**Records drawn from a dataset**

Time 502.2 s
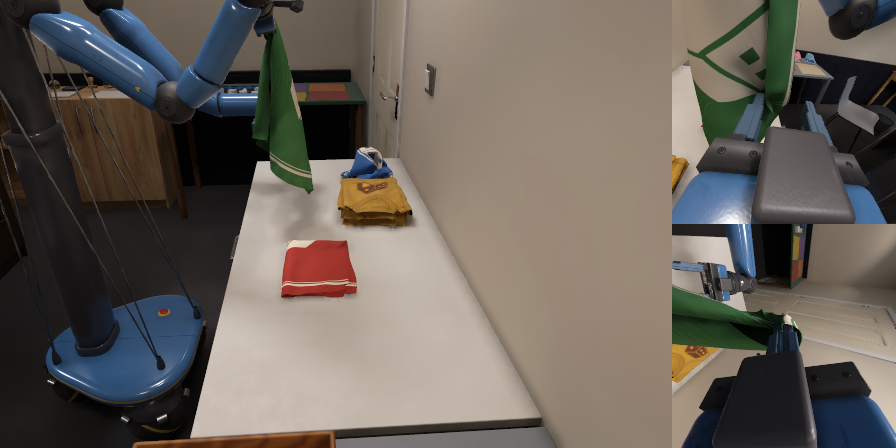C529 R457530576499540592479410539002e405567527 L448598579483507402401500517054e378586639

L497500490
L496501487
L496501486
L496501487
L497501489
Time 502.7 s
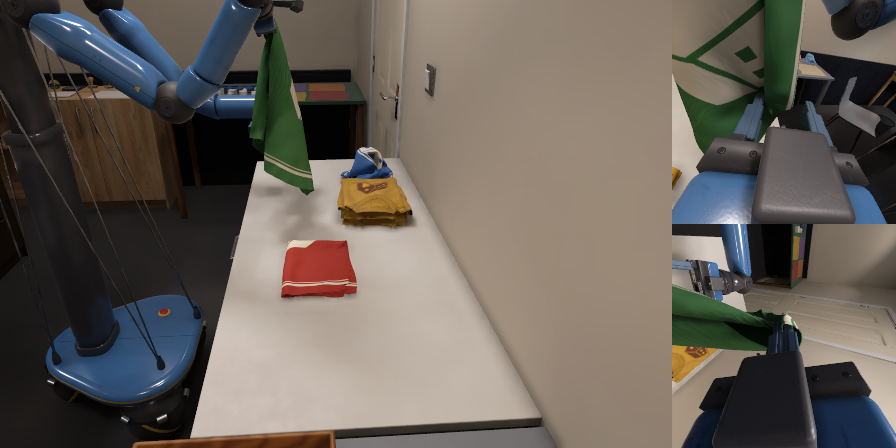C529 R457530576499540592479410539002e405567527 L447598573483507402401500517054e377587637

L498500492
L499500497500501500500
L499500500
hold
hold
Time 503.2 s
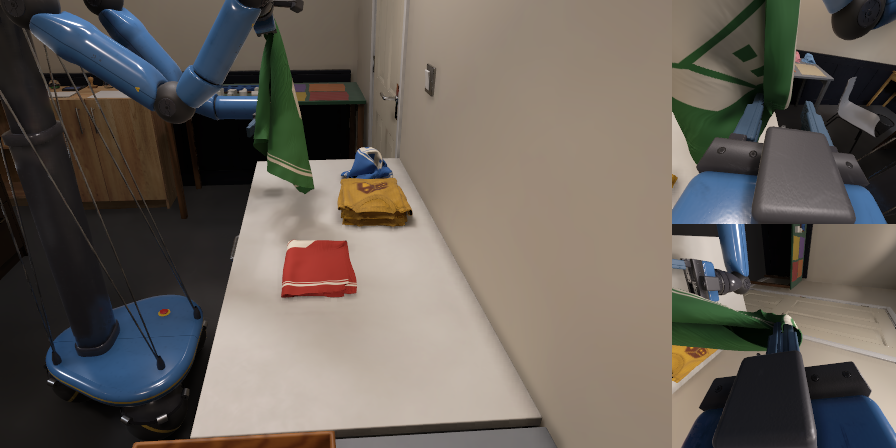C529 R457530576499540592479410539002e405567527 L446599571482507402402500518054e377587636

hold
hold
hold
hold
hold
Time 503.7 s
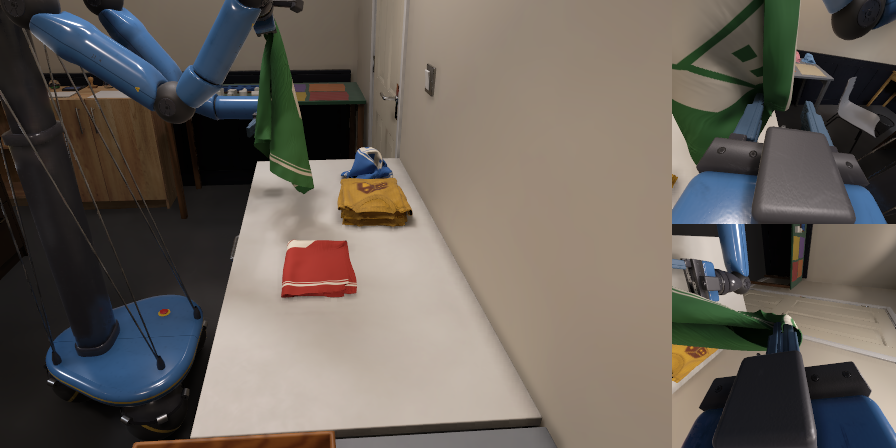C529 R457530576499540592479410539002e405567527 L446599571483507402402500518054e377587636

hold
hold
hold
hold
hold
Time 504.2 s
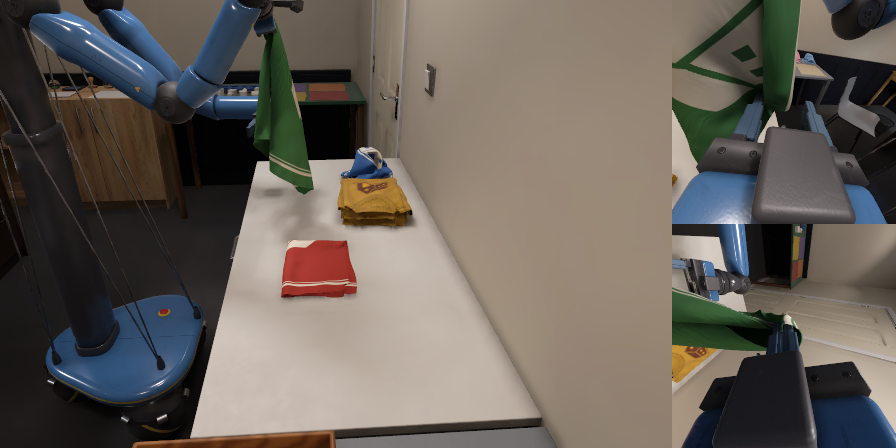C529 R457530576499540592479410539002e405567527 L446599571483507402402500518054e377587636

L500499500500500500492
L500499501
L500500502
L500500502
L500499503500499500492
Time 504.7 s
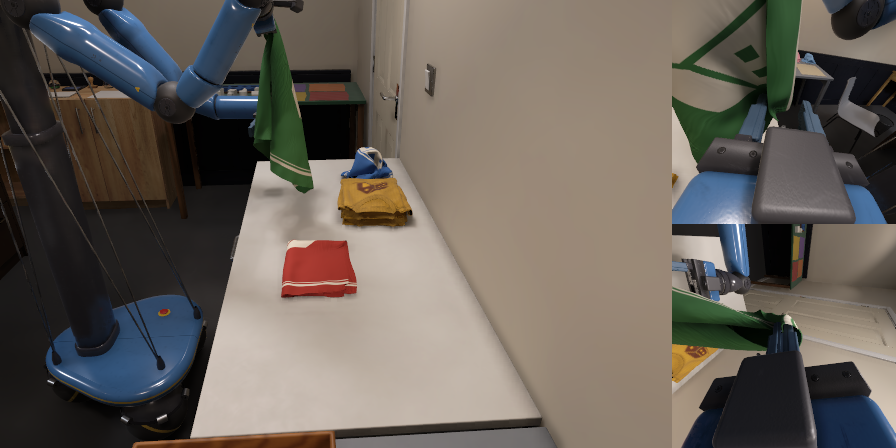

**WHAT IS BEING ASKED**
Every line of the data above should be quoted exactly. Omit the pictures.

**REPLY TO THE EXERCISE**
Time 502.2 s
C529 R457530576499540592479410539002e405567527 L448598579483507402401500517054e378586639

L497500490
L496501487
L496501486
L496501487
L497501489
Time 502.7 s
C529 R457530576499540592479410539002e405567527 L447598573483507402401500517054e377587637

L498500492
L499500497500501500500
L499500500
hold
hold
Time 503.2 s
C529 R457530576499540592479410539002e405567527 L446599571482507402402500518054e377587636

hold
hold
hold
hold
hold
Time 503.7 s
C529 R457530576499540592479410539002e405567527 L446599571483507402402500518054e377587636

hold
hold
hold
hold
hold
Time 504.2 s
C529 R457530576499540592479410539002e405567527 L446599571483507402402500518054e377587636

L500499500500500500492
L500499501
L500500502
L500500502
L500499503500499500492
Time 504.7 s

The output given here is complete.